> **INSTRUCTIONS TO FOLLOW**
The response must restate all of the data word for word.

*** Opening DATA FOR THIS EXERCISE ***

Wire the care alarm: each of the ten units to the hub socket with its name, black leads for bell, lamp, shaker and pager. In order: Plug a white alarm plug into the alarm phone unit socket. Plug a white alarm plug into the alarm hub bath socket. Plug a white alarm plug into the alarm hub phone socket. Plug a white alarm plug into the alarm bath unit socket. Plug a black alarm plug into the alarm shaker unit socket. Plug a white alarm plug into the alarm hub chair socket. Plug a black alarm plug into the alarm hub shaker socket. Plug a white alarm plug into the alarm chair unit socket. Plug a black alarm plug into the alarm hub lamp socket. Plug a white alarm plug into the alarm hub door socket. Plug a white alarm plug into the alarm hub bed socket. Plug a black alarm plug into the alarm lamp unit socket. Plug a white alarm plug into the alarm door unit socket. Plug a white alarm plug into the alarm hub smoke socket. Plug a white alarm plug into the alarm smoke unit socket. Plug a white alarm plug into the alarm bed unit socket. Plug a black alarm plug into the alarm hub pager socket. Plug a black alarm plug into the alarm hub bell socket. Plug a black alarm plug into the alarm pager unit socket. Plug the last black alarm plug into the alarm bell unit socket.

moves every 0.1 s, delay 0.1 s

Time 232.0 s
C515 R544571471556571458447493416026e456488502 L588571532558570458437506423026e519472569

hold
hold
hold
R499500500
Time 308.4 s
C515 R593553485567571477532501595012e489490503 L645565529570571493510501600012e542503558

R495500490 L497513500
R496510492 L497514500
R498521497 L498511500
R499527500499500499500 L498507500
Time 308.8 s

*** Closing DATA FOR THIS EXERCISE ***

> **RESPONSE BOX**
Wire the care alarm: each of the ten units to the hub socket with its name, black leads for bell, lamp, shaker and pager. In order: Plug a white alarm plug into the alarm phone unit socket. Plug a white alarm plug into the alarm hub bath socket. Plug a white alarm plug into the alarm hub phone socket. Plug a white alarm plug into the alarm bath unit socket. Plug a black alarm plug into the alarm shaker unit socket. Plug a white alarm plug into the alarm hub chair socket. Plug a black alarm plug into the alarm hub shaker socket. Plug a white alarm plug into the alarm chair unit socket. Plug a black alarm plug into the alarm hub lamp socket. Plug a white alarm plug into the alarm hub door socket. Plug a white alarm plug into the alarm hub bed socket. Plug a black alarm plug into the alarm lamp unit socket. Plug a white alarm plug into the alarm door unit socket. Plug a white alarm plug into the alarm hub smoke socket. Plug a white alarm plug into the alarm smoke unit socket. Plug a white alarm plug into the alarm bed unit socket. Plug a black alarm plug into the alarm hub pager socket. Plug a black alarm plug into the alarm hub bell socket. Plug a black alarm plug into the alarm pager unit socket. Plug the last black alarm plug into the alarm bell unit socket.

moves every 0.1 s, delay 0.1 s

Time 232.0 s
C515 R544571471556571458447493416026e456488502 L588571532558570458437506423026e519472569

hold
hold
hold
R499500500
Time 308.4 s
C515 R593553485567571477532501595012e489490503 L645565529570571493510501600012e542503558

R495500490 L497513500
R496510492 L497514500
R498521497 L498511500
R499527500499500499500 L498507500
Time 308.8 s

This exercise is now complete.